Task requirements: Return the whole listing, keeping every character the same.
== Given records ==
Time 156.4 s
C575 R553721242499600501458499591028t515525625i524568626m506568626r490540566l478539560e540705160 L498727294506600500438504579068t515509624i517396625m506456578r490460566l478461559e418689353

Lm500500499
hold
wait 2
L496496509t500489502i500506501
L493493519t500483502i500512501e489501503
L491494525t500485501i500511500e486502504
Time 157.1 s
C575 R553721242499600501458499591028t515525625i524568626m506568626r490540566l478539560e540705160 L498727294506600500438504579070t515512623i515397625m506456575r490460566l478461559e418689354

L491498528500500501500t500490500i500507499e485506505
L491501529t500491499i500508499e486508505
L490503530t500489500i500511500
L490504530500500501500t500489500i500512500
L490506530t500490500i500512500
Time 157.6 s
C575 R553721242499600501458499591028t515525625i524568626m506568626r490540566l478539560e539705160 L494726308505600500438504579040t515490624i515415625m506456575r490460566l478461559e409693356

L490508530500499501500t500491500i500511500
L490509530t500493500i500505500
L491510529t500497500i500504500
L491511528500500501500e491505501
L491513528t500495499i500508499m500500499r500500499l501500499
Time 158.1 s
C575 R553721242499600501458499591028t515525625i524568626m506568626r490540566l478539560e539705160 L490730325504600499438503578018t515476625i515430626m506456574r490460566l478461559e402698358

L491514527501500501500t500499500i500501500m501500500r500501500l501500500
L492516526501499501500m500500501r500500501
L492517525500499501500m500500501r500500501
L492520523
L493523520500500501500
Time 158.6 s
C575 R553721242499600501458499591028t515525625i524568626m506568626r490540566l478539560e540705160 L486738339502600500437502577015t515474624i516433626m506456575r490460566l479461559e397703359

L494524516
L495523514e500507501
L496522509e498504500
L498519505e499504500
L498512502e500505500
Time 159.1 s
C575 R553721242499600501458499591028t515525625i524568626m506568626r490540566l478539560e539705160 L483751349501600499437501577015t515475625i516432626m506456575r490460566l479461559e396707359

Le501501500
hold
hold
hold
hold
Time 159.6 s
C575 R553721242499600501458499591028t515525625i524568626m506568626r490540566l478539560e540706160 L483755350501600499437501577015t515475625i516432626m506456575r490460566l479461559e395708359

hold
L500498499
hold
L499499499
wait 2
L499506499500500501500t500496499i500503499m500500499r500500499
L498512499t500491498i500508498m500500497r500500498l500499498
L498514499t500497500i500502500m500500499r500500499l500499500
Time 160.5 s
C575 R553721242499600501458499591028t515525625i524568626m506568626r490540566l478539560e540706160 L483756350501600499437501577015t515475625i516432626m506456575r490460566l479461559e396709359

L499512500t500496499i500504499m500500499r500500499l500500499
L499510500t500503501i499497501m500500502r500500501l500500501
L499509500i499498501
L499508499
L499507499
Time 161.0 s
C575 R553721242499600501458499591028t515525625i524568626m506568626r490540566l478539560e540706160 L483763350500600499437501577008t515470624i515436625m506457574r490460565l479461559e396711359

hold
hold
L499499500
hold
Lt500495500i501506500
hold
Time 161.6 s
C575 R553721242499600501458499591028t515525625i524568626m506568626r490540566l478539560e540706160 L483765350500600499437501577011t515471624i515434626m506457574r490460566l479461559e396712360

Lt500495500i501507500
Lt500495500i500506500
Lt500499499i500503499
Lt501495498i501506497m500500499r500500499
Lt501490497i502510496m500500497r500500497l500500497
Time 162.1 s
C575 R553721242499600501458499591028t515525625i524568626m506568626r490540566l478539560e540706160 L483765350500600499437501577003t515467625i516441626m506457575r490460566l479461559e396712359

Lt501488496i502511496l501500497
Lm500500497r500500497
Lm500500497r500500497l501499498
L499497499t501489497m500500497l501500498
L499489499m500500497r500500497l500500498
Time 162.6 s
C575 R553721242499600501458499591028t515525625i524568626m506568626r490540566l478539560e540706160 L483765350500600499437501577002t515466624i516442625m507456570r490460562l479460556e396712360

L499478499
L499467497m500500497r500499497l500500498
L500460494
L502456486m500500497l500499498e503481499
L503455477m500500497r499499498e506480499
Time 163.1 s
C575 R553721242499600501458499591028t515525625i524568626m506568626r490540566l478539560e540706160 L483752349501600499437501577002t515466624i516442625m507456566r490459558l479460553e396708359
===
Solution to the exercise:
Time 156.4 s
C575 R553721242499600501458499591028t515525625i524568626m506568626r490540566l478539560e540705160 L498727294506600500438504579068t515509624i517396625m506456578r490460566l478461559e418689353

Lm500500499
hold
wait 2
L496496509t500489502i500506501
L493493519t500483502i500512501e489501503
L491494525t500485501i500511500e486502504
Time 157.1 s
C575 R553721242499600501458499591028t515525625i524568626m506568626r490540566l478539560e540705160 L498727294506600500438504579070t515512623i515397625m506456575r490460566l478461559e418689354

L491498528500500501500t500490500i500507499e485506505
L491501529t500491499i500508499e486508505
L490503530t500489500i500511500
L490504530500500501500t500489500i500512500
L490506530t500490500i500512500
Time 157.6 s
C575 R553721242499600501458499591028t515525625i524568626m506568626r490540566l478539560e539705160 L494726308505600500438504579040t515490624i515415625m506456575r490460566l478461559e409693356

L490508530500499501500t500491500i500511500
L490509530t500493500i500505500
L491510529t500497500i500504500
L491511528500500501500e491505501
L491513528t500495499i500508499m500500499r500500499l501500499
Time 158.1 s
C575 R553721242499600501458499591028t515525625i524568626m506568626r490540566l478539560e539705160 L490730325504600499438503578018t515476625i515430626m506456574r490460566l478461559e402698358

L491514527501500501500t500499500i500501500m501500500r500501500l501500500
L492516526501499501500m500500501r500500501
L492517525500499501500m500500501r500500501
L492520523
L493523520500500501500
Time 158.6 s
C575 R553721242499600501458499591028t515525625i524568626m506568626r490540566l478539560e540705160 L486738339502600500437502577015t515474624i516433626m506456575r490460566l479461559e397703359

L494524516
L495523514e500507501
L496522509e498504500
L498519505e499504500
L498512502e500505500
Time 159.1 s
C575 R553721242499600501458499591028t515525625i524568626m506568626r490540566l478539560e539705160 L483751349501600499437501577015t515475625i516432626m506456575r490460566l479461559e396707359

Le501501500
hold
hold
hold
hold
Time 159.6 s
C575 R553721242499600501458499591028t515525625i524568626m506568626r490540566l478539560e540706160 L483755350501600499437501577015t515475625i516432626m506456575r490460566l479461559e395708359

hold
L500498499
hold
L499499499
wait 2
L499506499500500501500t500496499i500503499m500500499r500500499
L498512499t500491498i500508498m500500497r500500498l500499498
L498514499t500497500i500502500m500500499r500500499l500499500
Time 160.5 s
C575 R553721242499600501458499591028t515525625i524568626m506568626r490540566l478539560e540706160 L483756350501600499437501577015t515475625i516432626m506456575r490460566l479461559e396709359

L499512500t500496499i500504499m500500499r500500499l500500499
L499510500t500503501i499497501m500500502r500500501l500500501
L499509500i499498501
L499508499
L499507499
Time 161.0 s
C575 R553721242499600501458499591028t515525625i524568626m506568626r490540566l478539560e540706160 L483763350500600499437501577008t515470624i515436625m506457574r490460565l479461559e396711359

hold
hold
L499499500
hold
Lt500495500i501506500
hold
Time 161.6 s
C575 R553721242499600501458499591028t515525625i524568626m506568626r490540566l478539560e540706160 L483765350500600499437501577011t515471624i515434626m506457574r490460566l479461559e396712360

Lt500495500i501507500
Lt500495500i500506500
Lt500499499i500503499
Lt501495498i501506497m500500499r500500499
Lt501490497i502510496m500500497r500500497l500500497
Time 162.1 s
C575 R553721242499600501458499591028t515525625i524568626m506568626r490540566l478539560e540706160 L483765350500600499437501577003t515467625i516441626m506457575r490460566l479461559e396712359

Lt501488496i502511496l501500497
Lm500500497r500500497
Lm500500497r500500497l501499498
L499497499t501489497m500500497l501500498
L499489499m500500497r500500497l500500498
Time 162.6 s
C575 R553721242499600501458499591028t515525625i524568626m506568626r490540566l478539560e540706160 L483765350500600499437501577002t515466624i516442625m507456570r490460562l479460556e396712360

L499478499
L499467497m500500497r500499497l500500498
L500460494
L502456486m500500497l500499498e503481499
L503455477m500500497r499499498e506480499
Time 163.1 s
C575 R553721242499600501458499591028t515525625i524568626m506568626r490540566l478539560e540706160 L483752349501600499437501577002t515466624i516442625m507456566r490459558l479460553e396708359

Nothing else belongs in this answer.